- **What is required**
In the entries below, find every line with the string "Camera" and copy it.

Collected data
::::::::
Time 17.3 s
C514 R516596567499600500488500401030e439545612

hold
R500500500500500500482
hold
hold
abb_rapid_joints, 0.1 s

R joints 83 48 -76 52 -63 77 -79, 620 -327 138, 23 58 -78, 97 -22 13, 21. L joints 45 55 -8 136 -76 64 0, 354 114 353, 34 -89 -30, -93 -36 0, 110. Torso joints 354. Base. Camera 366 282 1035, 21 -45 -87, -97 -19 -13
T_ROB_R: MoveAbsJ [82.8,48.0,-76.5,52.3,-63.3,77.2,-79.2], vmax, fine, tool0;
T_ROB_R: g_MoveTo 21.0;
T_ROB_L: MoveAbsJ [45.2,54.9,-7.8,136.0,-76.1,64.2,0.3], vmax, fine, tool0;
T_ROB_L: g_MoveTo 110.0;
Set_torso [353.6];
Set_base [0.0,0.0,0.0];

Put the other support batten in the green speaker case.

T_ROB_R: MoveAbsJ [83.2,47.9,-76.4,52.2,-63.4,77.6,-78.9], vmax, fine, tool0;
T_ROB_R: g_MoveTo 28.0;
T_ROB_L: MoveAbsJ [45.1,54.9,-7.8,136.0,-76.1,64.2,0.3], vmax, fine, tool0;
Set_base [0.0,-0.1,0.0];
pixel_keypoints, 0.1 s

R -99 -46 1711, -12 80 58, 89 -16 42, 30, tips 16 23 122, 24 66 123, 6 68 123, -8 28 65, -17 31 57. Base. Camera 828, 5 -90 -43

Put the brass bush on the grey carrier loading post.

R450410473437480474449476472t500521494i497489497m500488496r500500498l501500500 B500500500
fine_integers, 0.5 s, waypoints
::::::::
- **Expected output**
R joints 83 48 -76 52 -63 77 -79, 620 -327 138, 23 58 -78, 97 -22 13, 21. L joints 45 55 -8 136 -76 64 0, 354 114 353, 34 -89 -30, -93 -36 0, 110. Torso joints 354. Base. Camera 366 282 1035, 21 -45 -87, -97 -19 -13
R -99 -46 1711, -12 80 58, 89 -16 42, 30, tips 16 23 122, 24 66 123, 6 68 123, -8 28 65, -17 31 57. Base. Camera 828, 5 -90 -43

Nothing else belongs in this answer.